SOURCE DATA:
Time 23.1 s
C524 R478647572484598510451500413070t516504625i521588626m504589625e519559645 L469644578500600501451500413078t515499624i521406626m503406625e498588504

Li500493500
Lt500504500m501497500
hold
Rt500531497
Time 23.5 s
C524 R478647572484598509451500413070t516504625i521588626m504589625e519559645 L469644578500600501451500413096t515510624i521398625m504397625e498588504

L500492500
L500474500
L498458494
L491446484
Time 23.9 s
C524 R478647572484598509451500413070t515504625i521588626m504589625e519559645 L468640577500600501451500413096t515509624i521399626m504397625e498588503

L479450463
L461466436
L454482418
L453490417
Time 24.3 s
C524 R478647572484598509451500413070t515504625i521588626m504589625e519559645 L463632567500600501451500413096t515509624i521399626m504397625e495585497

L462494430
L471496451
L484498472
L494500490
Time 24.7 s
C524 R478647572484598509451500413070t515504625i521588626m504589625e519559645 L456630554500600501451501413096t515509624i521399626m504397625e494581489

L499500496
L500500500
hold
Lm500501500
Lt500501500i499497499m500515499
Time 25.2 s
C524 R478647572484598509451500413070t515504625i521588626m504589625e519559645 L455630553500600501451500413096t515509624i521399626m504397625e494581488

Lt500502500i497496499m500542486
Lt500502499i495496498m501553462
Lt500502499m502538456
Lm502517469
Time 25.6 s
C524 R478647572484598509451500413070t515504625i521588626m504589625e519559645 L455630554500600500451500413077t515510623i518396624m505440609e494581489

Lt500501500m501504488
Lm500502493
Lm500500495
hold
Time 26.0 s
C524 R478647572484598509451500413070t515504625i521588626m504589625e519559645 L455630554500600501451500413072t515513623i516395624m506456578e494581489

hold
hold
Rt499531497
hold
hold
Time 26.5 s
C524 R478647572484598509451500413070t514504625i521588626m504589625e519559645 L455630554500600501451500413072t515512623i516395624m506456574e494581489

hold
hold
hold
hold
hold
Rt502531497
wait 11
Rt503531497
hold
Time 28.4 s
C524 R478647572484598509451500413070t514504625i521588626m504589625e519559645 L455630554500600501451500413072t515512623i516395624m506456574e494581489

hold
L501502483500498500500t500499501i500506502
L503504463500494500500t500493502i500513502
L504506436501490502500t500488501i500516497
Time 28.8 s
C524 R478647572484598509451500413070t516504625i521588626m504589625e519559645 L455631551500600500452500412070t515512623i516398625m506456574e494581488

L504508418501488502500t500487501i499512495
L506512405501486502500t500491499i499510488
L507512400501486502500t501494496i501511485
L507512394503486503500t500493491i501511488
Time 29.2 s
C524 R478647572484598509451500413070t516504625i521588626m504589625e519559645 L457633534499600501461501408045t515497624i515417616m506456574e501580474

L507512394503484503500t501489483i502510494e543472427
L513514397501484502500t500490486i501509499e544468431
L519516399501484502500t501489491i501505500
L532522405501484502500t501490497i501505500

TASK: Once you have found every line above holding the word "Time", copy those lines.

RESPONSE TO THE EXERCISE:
Time 23.1 s
Time 23.5 s
Time 23.9 s
Time 24.3 s
Time 24.7 s
Time 25.2 s
Time 25.6 s
Time 26.0 s
Time 26.5 s
Time 28.4 s
Time 28.8 s
Time 29.2 s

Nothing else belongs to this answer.